Der Imbiss ist sozialer Treffpunkt, ein Ort für Plauderei, das Feierabendbier, die Mittagspause, eine Stelle, wo das Essen auf uns wartet und wir nicht auf das Essen. Ihn gibt es in den unterschiedlichsten Formen und Farben. Jeder sieht anders aus, jeder ist ein Unikat, jeder ist ein Zeugnis unserer Alltagskultur. Sie stehen an Straßenecken, auf Plätzen, eingeklemmt zwischen Häusern, am Waldrand, im Zentrum. Und doch verschwinden diese Orte immer mehr. Es war an der Zeit, die Imbisse der Hauptstadt zu dokumentieren, denn Berlin ist die einzige Weltstadt Deutschlands und die Imbissbude eine wichtige kulturelle Errungenschaft.
Björn Kuhligk hat über den Zeitraum eines Jahres von den Rändern der Stadt bis ins Zentrum die schönsten freistehenden Imbisse, die einen festen Standort haben, fotografiert. Und somit ein eigensinniges Gesamtbild des gegenwärtigen Berlins geschaffen. »Imbiss Berlin« ist eine Reise durch die Stadt.
Björn Kuhligk – Berlin in 80 Imbissen
Infos
Von Björn Kuhligk
17 x 12 cm, 120 Seiten, ca. 81 Fotos, Klappenbroschur
Fotograf
Björn Kuhligk, geboren 1975 in Berlin-West, ist Fotograf und Schriftsteller. Zuletzt erschienen seine Bücher »Berlin-Beschimpfung«, illustriert von Jakob Hinrichs, sowie der Fotobildband »Schönefeld« in der Favoritenpresse.
Presse
»Kuhligk ist ein Mensch, der gern genau hinsieht. In seiner Fotoserie „Schöne Orte“ hat er Minigolfanlagen, traurige Raucherräume und Hinterhöfe verewigt – als Durchgangs- und Aufenthaltsstationen, die unser Leben prägen, ohne dass wir ihnen viel Beachtung schenken. Sein neues Buch würdigt mit den Imbissen mehr als ein Alltagsphänomen. Der Imbiss sei „sozialer Treffpunkt, ein Ort für Plauderei, das Feierabendbier, die Mittagspause“, heißt es in dem Buch. „Er steht an Straßenecken, auf Plätzen, eingeklemmt zwischen Häusern, am Waldrand, im Zentrum. Jeder sieht anders aus, jeder ist ein Unikat“.« (Felix Müller, Berliner Morgenpost)

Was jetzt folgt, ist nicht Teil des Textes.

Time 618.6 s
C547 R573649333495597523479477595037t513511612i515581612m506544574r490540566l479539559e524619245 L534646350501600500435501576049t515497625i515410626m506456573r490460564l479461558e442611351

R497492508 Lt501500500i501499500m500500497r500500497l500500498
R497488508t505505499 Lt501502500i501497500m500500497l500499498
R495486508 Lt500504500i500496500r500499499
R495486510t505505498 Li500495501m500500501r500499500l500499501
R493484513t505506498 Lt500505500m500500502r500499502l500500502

» … ein Fotobuch, das es schon längst hätte geben müssen. Die fotografierten Stationen prägen unser Stadtbild und unseren Alltag. „Berlin in 80 Imbissen“ heißt das Bändchen und dokumentiert, wie sich Fotograf Björn Kuhligk ein Jahr lang auf freistehende Imbisse im kompletten Berliner Stadtbild fokussiert hat. Es gibt sie in den unterschiedlichsten Formen und Farben. Sie stehen an Straßenecken, auf Plätzen oder eingeklemmt zwischen Häuser oder am Waldrand. Ein Treffpunkt zu dem der Hunger treibt und eine wichtige kulturelle Errungenschaft.« (Marion Brasch, radioeins)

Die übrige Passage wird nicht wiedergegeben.